Bronk’s tour of the applicability of Romantic philosophy to modern economics spans the micro decisions of utility and profit-seeking players to such broader issues as globalization and the nature of capitalism in all its guises, culminating in his description of the practical application of Romanticism to economic research. In a section titled “Romantic Pointers to Best Research Practice,” Bronk describes four such research avenues. Before briefly describing those pointers, though, one must remark on the hedging quality of the language Bronk employs to make his case. He tells us that the procedural approaches he is about to outline “seem to flow from the Romanticism-inspired analysis on the nature of imagination,” and that these approaches “may succeed in helping economists and other social scientists” (276-277). On the one hand, “seem” and “may” don’t inspire much confidence; after spending many well-reasoned pages making his case, one might expect a bit more certainty.
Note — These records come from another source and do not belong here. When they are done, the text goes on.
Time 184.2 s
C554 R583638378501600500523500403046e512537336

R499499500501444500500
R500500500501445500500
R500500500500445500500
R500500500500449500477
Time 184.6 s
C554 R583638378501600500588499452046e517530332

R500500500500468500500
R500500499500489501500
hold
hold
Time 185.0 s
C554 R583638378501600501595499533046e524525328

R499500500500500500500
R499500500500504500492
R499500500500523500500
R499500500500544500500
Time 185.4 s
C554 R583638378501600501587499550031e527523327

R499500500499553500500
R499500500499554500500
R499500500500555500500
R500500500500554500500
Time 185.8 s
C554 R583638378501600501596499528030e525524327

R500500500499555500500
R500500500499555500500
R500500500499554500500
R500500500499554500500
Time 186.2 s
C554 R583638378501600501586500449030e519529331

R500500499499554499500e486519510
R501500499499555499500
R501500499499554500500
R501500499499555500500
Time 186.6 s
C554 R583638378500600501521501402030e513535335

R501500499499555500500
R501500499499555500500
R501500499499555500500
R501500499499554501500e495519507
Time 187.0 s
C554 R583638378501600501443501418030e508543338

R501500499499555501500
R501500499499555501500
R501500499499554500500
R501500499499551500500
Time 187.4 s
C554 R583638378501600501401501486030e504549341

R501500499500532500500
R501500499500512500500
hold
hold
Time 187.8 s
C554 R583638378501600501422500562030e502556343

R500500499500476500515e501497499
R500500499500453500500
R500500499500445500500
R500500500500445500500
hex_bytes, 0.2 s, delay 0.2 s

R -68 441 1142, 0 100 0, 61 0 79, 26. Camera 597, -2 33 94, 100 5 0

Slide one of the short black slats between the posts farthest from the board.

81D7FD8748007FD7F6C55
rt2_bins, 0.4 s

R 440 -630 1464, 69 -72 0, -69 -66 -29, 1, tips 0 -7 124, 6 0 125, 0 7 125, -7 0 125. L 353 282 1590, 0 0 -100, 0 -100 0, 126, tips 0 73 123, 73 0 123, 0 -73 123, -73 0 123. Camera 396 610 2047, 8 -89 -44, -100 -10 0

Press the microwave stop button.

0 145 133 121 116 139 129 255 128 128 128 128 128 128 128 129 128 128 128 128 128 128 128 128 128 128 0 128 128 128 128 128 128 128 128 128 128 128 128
On the other hand, those words reflect Bronk’s careful reasoning and proper humility about the task he has accepted. Indeed, he is recommending a line of research that is so radical as to require a book-length manifesto to rationalize. Neo-romantic economics (if Bronk will agree to the phrase) is so new as to be untested, and Bronk – like a good rational scientist – is right to withhold certainty until after the work is done.

As to those pointers for research practice, they are: analytical negative capability (enforcing oneself to doubt one’s own beliefs or priors); multi-paradigm scan of research problems and questions (to detach oneself from a preferred paradigmatic theoretical approach); disciplined eclecticism: choice of theory driven by nature of problem (in the end, we have to choose a theoretical approach, and we should do this by focusing on a problem, not on a favored theory); and finally, the post-analytical audit (what did your research approach fail to capture?). Consideration of these pointers reminds the reader of two key purposes of The Romantic Economist, namely, to remind social scientists that their design of research projects and their observation of data is shaped by their priors (including language and metaphor), and to suggest methodologies to inspire a reassessment of those ex ante assumptions so that ex post data can reveal new insights. “I have argued that there is an important role for multi-perspective scans of data at the initial problem-definition phase of research, combined with disciplined eclecticism designed to ensure that the choice of theory or model is driven by this initial assessment of the problem” (288). In other words, think differently, but be disciplined about it.

This book will enlighten students and scholars of literature, and will provide useful instruction in the history of economic thought. Many of those who live on the other side of C.P. Snow’s divide, though, will leave Bronk’s book with their skepticism intact. Regardless, they too would benefit from considering his notion of infusing Romantic-era literary philosophies into modern economic problem-solving. And many readers will be impressed, if not a little thrilled, by Bronk’s intellectual dexterity; to wade confidently in the waters of literature and economics is more than a little impressive. If Bronk does nothing more than encourage the convergence of these two worlds, then his book is of great value. Claude Osteen and others have written in recent years about a theoretical phenomenon known as “new economic criticism” (see Osteen’s The Economy of Ulysses [Syracuse UP, 1995]), and some economists have been dabbling in the field of literature, especially as means to highlight and describe the influence of economic ideas in storytelling (see Michael Watts’ The Literary Book of Economics [Intercollegiate Studies Inst., 2003]). Bronk’s book adds another layer to this literary/economic convergence. And while it is difficult to imagine that we will one day find ourselves with a branch of the dismal science known as Romantic Economics, that doesn’t mean the Romantics don’t have something useful to add. The Romantic Economist reminds us of the important contributions of these thinkers and their continued relevance.